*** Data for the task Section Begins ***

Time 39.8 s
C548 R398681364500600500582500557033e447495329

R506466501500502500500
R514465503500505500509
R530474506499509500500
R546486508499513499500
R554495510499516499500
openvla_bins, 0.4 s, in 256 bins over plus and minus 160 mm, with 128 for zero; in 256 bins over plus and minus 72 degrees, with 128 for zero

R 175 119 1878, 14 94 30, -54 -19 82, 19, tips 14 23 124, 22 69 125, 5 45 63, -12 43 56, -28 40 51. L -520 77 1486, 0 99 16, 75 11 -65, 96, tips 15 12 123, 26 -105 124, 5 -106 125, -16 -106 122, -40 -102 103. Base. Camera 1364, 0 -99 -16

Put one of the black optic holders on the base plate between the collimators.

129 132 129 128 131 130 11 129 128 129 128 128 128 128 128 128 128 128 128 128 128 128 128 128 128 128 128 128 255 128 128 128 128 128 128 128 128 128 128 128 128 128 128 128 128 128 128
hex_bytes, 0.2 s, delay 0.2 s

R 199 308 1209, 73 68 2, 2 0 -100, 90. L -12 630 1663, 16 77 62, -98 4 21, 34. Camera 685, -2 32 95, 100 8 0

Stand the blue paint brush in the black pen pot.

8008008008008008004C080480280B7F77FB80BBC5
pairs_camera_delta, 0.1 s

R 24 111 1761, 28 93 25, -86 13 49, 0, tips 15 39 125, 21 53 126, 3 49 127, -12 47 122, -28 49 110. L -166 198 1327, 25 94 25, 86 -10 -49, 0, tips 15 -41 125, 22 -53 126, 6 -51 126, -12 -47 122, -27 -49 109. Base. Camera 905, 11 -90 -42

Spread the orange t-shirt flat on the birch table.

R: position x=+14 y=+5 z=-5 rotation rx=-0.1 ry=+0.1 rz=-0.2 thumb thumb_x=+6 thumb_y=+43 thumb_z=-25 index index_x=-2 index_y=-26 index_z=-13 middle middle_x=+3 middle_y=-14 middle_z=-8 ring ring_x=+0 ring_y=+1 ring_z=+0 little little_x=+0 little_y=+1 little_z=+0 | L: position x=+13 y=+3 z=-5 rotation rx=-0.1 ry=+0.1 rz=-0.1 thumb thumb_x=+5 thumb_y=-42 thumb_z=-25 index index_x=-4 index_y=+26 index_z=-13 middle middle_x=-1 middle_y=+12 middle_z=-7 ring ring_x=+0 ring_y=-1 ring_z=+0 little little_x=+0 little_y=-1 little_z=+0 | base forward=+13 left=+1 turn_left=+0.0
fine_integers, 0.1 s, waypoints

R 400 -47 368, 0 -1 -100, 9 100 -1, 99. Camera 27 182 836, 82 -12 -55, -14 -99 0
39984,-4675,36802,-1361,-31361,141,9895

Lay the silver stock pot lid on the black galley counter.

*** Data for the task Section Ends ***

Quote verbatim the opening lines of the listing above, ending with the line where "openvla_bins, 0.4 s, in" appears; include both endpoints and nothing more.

Time 39.8 s
C548 R398681364500600500582500557033e447495329

R506466501500502500500
R514465503500505500509
R530474506499509500500
R546486508499513499500
R554495510499516499500
openvla_bins, 0.4 s, in 256 bins over plus and minus 160 mm, with 128 for zero; in 256 bins over plus and minus 72 degrees, with 128 for zero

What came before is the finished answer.